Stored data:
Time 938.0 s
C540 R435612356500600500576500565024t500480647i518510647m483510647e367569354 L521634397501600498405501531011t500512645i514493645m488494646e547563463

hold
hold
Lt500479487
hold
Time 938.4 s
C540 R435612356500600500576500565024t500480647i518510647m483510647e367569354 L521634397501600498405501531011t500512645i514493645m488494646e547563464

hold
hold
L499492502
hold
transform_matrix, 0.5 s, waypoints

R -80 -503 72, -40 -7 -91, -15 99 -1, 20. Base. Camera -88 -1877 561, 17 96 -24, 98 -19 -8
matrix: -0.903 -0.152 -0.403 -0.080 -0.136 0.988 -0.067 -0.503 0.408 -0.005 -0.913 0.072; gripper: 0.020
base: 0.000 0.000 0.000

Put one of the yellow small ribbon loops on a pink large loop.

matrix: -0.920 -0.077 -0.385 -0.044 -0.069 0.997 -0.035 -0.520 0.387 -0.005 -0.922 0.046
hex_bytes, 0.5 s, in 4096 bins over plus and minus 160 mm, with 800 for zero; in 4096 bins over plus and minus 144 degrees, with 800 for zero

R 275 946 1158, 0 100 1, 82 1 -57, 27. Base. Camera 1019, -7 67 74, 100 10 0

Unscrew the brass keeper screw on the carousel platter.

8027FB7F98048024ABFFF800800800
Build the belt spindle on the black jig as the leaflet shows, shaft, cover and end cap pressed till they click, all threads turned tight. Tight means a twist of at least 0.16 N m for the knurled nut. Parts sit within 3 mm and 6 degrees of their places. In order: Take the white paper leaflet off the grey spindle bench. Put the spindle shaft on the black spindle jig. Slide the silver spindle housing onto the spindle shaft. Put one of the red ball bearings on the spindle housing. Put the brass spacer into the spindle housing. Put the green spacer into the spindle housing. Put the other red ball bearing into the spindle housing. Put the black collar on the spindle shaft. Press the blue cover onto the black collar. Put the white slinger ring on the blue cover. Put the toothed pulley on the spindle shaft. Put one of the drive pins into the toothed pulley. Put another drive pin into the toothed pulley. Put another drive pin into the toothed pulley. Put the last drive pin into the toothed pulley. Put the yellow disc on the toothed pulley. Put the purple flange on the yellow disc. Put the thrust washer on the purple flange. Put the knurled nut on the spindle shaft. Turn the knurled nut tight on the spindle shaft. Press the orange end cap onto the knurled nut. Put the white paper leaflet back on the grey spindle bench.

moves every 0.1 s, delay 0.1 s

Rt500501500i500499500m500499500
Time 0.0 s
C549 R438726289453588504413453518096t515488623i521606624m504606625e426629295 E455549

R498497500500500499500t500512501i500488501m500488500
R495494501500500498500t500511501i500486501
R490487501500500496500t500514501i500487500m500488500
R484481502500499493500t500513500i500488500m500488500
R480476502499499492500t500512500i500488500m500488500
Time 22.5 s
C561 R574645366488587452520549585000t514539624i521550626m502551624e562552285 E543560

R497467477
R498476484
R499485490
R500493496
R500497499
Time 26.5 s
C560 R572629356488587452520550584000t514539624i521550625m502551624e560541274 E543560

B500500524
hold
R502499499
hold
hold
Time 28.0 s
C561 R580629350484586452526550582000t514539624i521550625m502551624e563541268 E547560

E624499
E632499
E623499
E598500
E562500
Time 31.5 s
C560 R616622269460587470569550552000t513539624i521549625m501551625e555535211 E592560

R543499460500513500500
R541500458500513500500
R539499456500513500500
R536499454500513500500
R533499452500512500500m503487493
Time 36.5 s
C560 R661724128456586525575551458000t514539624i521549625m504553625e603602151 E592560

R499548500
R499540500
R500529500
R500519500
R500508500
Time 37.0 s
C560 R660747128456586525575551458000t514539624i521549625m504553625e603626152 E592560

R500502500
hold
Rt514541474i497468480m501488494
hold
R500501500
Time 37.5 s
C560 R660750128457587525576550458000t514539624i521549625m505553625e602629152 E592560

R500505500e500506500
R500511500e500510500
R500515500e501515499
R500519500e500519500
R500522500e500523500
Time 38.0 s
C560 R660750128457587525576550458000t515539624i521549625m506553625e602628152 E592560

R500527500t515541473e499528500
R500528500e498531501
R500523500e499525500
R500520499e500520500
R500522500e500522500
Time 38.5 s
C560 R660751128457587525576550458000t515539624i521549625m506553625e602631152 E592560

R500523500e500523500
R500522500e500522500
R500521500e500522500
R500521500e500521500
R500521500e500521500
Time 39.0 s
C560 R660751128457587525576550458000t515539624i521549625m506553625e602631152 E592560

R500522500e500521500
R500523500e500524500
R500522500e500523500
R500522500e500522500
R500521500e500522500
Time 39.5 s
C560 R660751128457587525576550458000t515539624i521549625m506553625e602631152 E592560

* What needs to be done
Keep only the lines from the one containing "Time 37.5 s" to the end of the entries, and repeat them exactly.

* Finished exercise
Time 37.5 s
C560 R660750128457587525576550458000t514539624i521549625m505553625e602629152 E592560

R500505500e500506500
R500511500e500510500
R500515500e501515499
R500519500e500519500
R500522500e500523500
Time 38.0 s
C560 R660750128457587525576550458000t515539624i521549625m506553625e602628152 E592560

R500527500t515541473e499528500
R500528500e498531501
R500523500e499525500
R500520499e500520500
R500522500e500522500
Time 38.5 s
C560 R660751128457587525576550458000t515539624i521549625m506553625e602631152 E592560

R500523500e500523500
R500522500e500522500
R500521500e500522500
R500521500e500521500
R500521500e500521500
Time 39.0 s
C560 R660751128457587525576550458000t515539624i521549625m506553625e602631152 E592560

R500522500e500521500
R500523500e500524500
R500522500e500523500
R500522500e500522500
R500521500e500522500
Time 39.5 s
C560 R660751128457587525576550458000t515539624i521549625m506553625e602631152 E592560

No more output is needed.